Эстерка пришла в себя быстрее его, и ее пальцы начали лихорадочно застегивать жакет на груди и ротонду. Глазами, налившимися кровью и наполненными слезами, низкорослый властитель смотрел сейчас на ту, которая должна была заменить ему здесь Жозефину. Он увидел, что она снова стоит застегнутая, чужая, такая же высокая, как Жозефина, и такая же потерянная для него, и смутился… Точно так же он когда-то смутился и растерялся в Мальмезоне, в полутемной спальне, когда он издевательски плясал танец капуцинов, а сиамский кот Жозефины заскочил внутрь и разорался на свой странный, неевропейский кошачий манер: «гра-гра-гра» вместо обычного «мяу-мяу-мяу»…
Отблеск его горячей тоски по Жозефине, которую он только что увидел в этой красивой еврейке, померк, подернулся туманом. Наполеон искоса посмотрел под походную кровать, стоявшую в комнатке, как будто все еще не был уверен, действительно убежал его проклятый маленький враг или он все еще здесь.
— Но, но, мосье эфенди![406]
Наполеон был раздражен своей неудачной мужской атакой и смущен из-за своего болезненного страха перед кошкой. Поэтому он устремился к входной двери корчмы с рычанием задремавшего было тигра, чей сон неожиданно прервали. Мол, кто это здесь такой наглый, что осмеливается стучать и шуметь в то время, как он занят? Ведь он же велел не мешать ему!
Но до самой двери Наполеон не добежал. Выстрел из большого полевого пистоля прогремел за бревенчатой стеной корчмы. Кусочки штукатурки посыпались с потолка. И сразу же после выстрела там началась настоящая буря из солдатских криков, переходивших в короткое сопящее дыхание. Как будто там, за низкой дверью, душили и связывали кого-то сильного и разъяренного.
Повеяло близкой угрозой покушения, которые Наполеон уже не раз переживал и которыми его еще больше пугал при помощи своих отчетов министр полиции Фуше. Согласно этим отчетам, Наполеона повсюду преследовали опаснейшие английские агенты, которые хотели его убить. Поэтому за два шага до двери он остановился и, отодвигаясь в сторону, хрипло прокричал:
— Рустам! Кэс-кэ-сэ-кэ-са?[407]
В ответ на этот призывный крик своего господина верный мамелюк рванул входную дверь корчмы и с обнаженной кривой саблей в руках встал на страже внутри, на пороге. После него ввалилась… действительно ввалилась, а не была впущена странная группа людей. Двое длинноусых гренадеров с распаленными лицами крепко держали светловолосого человека в разорванном мундире и с руками, заломленными назад и связанными. За ними — давешний гвардейский офицер и толмач Шульце. Оба взволнованные, даже взбешенные.
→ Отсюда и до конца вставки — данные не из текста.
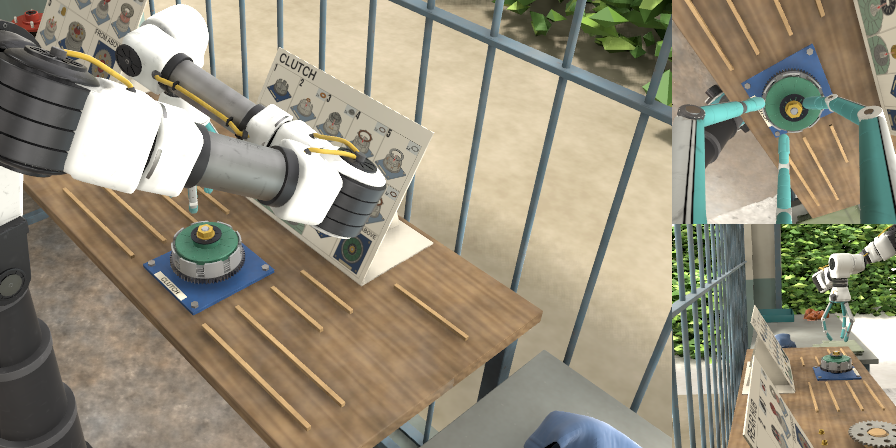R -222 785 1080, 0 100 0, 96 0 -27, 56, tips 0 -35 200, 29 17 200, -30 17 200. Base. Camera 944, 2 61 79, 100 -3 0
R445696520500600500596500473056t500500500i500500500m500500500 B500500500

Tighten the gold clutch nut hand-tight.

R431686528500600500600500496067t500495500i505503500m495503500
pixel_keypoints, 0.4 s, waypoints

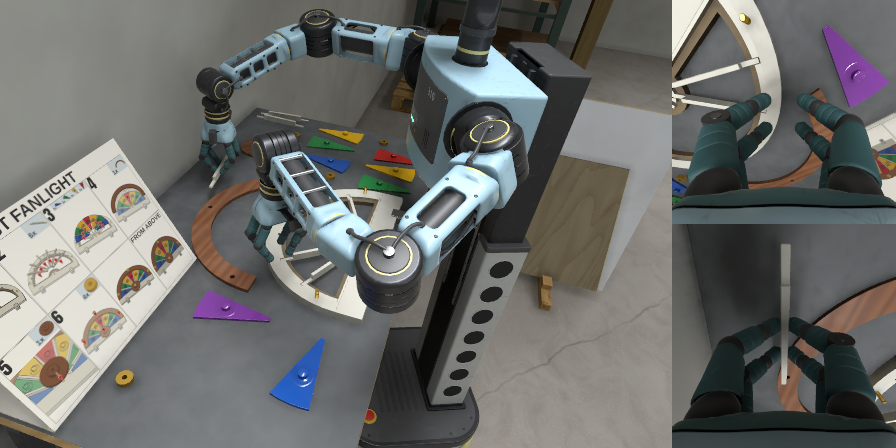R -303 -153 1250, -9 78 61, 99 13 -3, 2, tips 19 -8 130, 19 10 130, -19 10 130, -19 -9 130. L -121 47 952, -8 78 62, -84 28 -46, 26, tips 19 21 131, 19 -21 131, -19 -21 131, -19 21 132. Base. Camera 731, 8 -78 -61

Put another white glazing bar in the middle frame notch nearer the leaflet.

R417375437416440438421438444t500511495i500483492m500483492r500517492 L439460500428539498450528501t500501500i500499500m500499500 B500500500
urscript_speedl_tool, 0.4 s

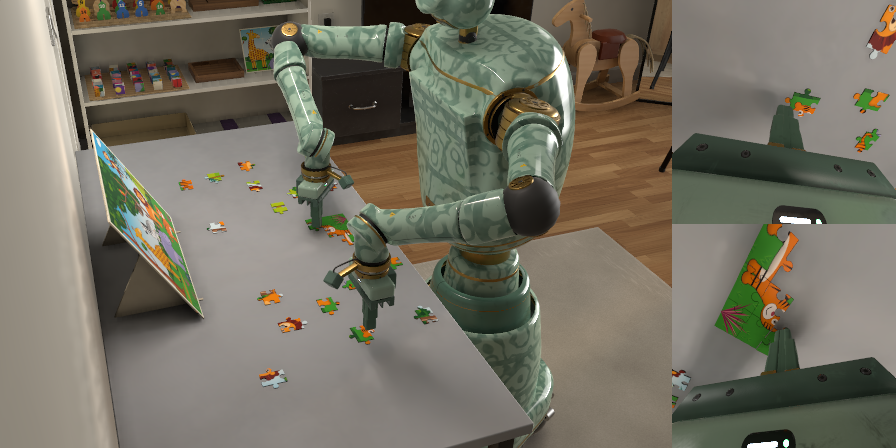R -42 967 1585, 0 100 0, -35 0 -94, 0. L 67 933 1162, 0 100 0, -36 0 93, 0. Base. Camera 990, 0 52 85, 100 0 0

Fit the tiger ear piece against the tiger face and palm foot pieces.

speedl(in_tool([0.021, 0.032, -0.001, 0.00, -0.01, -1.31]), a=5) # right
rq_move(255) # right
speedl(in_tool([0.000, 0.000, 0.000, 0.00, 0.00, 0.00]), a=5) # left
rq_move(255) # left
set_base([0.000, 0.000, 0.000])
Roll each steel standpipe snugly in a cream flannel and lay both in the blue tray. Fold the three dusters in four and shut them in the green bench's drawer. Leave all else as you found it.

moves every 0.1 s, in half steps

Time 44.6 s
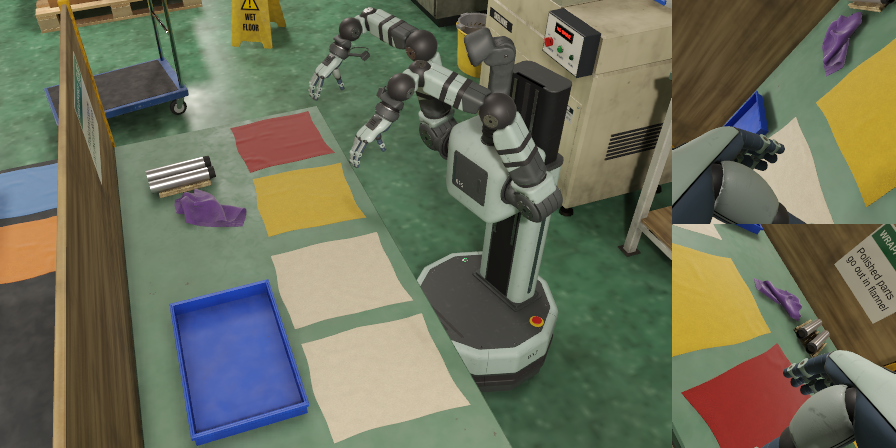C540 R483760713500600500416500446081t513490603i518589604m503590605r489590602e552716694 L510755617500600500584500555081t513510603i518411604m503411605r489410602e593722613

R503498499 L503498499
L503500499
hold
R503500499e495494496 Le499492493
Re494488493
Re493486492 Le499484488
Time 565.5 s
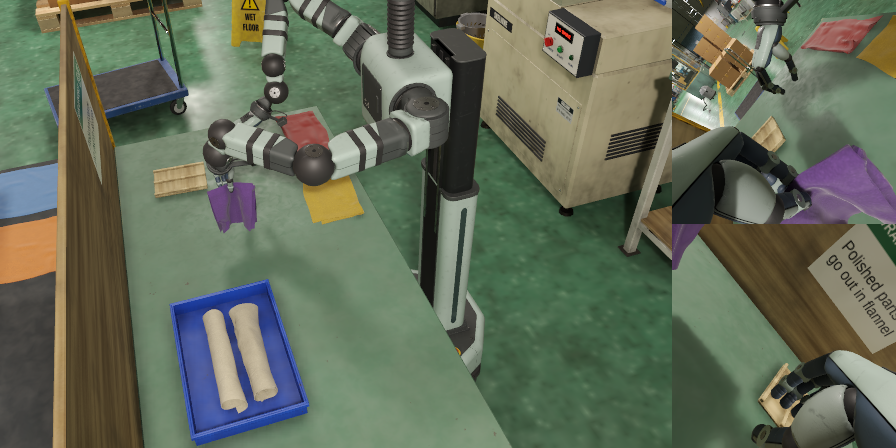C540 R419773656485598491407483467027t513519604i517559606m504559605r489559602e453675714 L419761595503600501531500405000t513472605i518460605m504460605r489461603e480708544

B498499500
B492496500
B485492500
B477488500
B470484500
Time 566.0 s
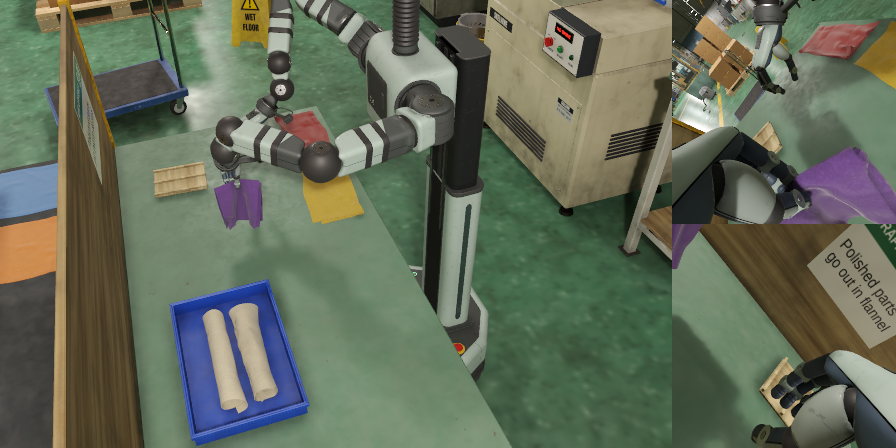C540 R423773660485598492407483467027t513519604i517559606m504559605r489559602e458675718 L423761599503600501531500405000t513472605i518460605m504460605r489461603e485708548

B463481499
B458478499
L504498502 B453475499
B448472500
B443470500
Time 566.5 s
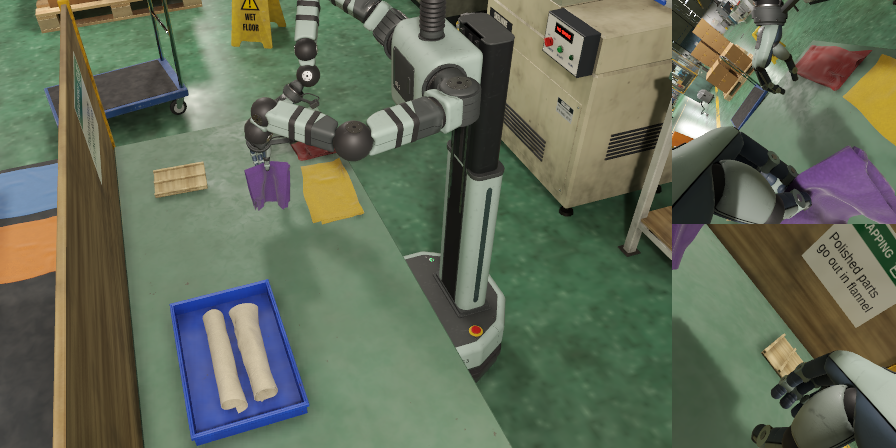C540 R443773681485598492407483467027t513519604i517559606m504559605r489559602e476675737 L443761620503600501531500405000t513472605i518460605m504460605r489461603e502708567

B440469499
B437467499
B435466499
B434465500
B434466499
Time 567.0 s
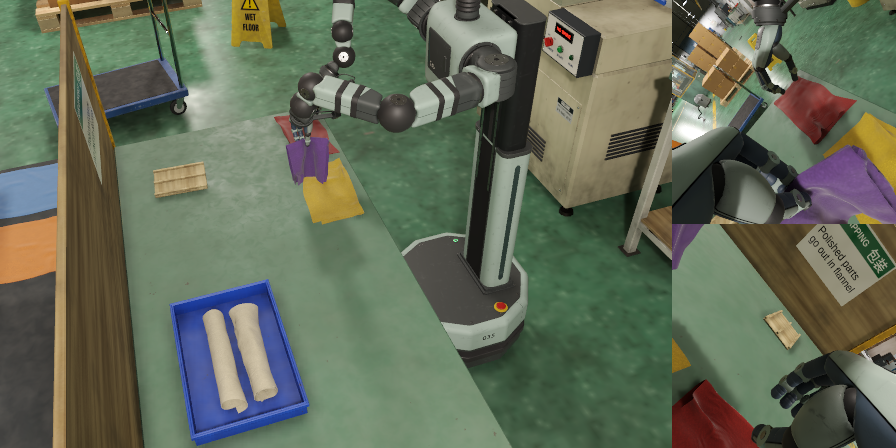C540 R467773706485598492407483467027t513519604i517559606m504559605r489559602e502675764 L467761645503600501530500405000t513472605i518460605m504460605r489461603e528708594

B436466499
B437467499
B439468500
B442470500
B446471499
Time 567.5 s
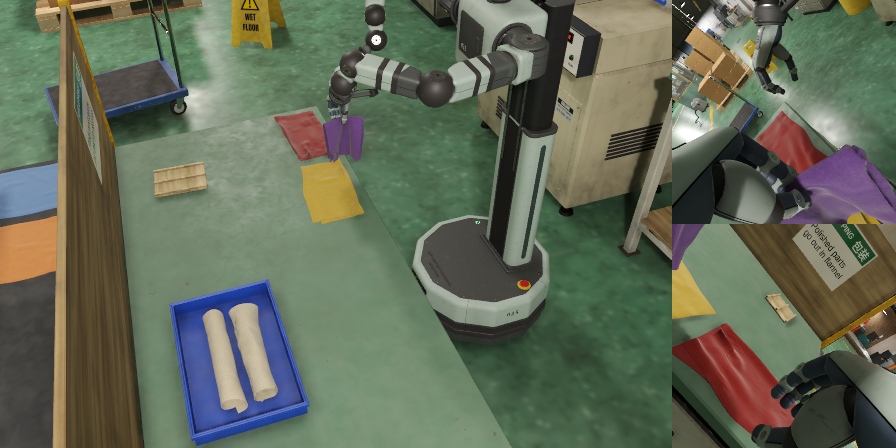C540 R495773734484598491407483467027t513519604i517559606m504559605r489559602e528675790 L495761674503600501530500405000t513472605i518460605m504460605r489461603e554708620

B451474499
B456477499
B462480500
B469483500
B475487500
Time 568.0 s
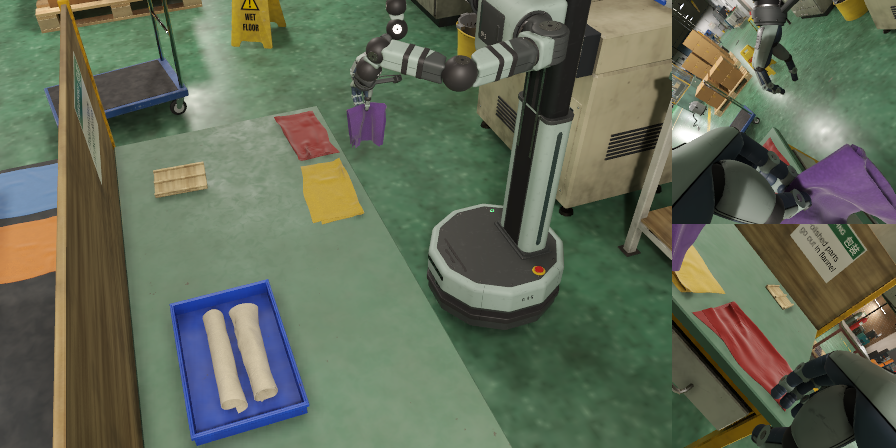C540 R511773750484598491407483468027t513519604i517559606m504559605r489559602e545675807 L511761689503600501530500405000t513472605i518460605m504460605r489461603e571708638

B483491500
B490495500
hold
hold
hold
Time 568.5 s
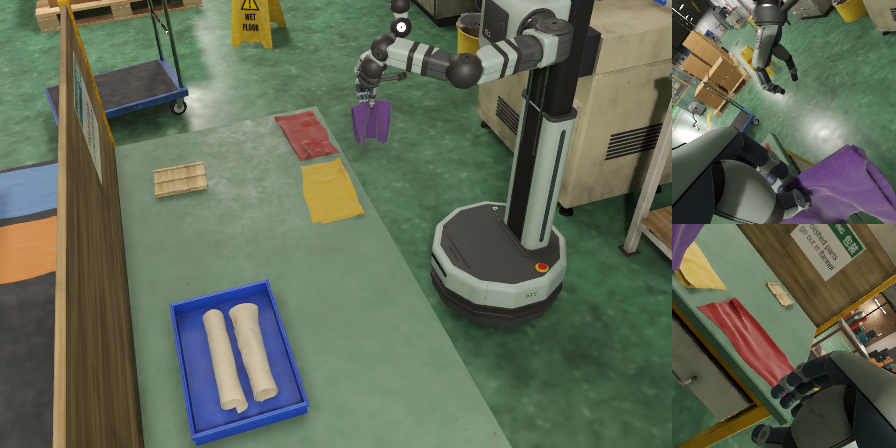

Эстерка подняла свои смущенные глаза, и сдавленный крик вырвался у нее буквально из глубины сердца. С полуоткрытым ртом она остановилась, застыв на одном месте. Все, что здесь произошло с того момента, как она осталась с глазу на глаз с Наполеоном, смыло, словно губкой, точно так же, как маленькую боль стирает большая, а слабое впечатление — впечатление более сильное. Дух Менди, столь упрямо преследовавший ее когда-то на Петербургском тракте, в Шклове и здесь, у входа в корчму, стал реальным, облекся в плоть и кровь. Главное — в кровь, потому что из раны на лбу у «того самого», как его когда-то прозвал старый кучер Иван, теперь струился темно-красный ручеек. Тяжелые капли падали на его шитый золотом воротник. Полураскрытые губы опухли, и дырка, оставшаяся от выбитого зуба, чернела между ними. Армейский головной убор свалился с его головы, рыжевато-русые волосы и бакенбарды растрепались, а искусно зачесанные седые пряди, скрывавшиеся среди них, обнажились. Они перелистывались ветерком, как найденный документ о семнадцати годах, прошедших с тех пор, как Эстерка в первый раз встретила его на одной из станций Петербургского тракта. Его темный мундир сапера был разорван.
Все это было реальностью, жуткой реальностью. Нереальными оставались только черные и узкие глаза — глаза Менди. С глубокой печалью и мольбой они смотрели сейчас на нее, на нее одну, не видя больше никого вокруг. И именно это так не подходило к страшной ситуации, в которой находился «тот самый»; к ручейку крови, который растекался по его щеке и был похож на цветок, посаженный в рану. Его грудь под мундиром с оборванными пуговицами судорожно вздымалась.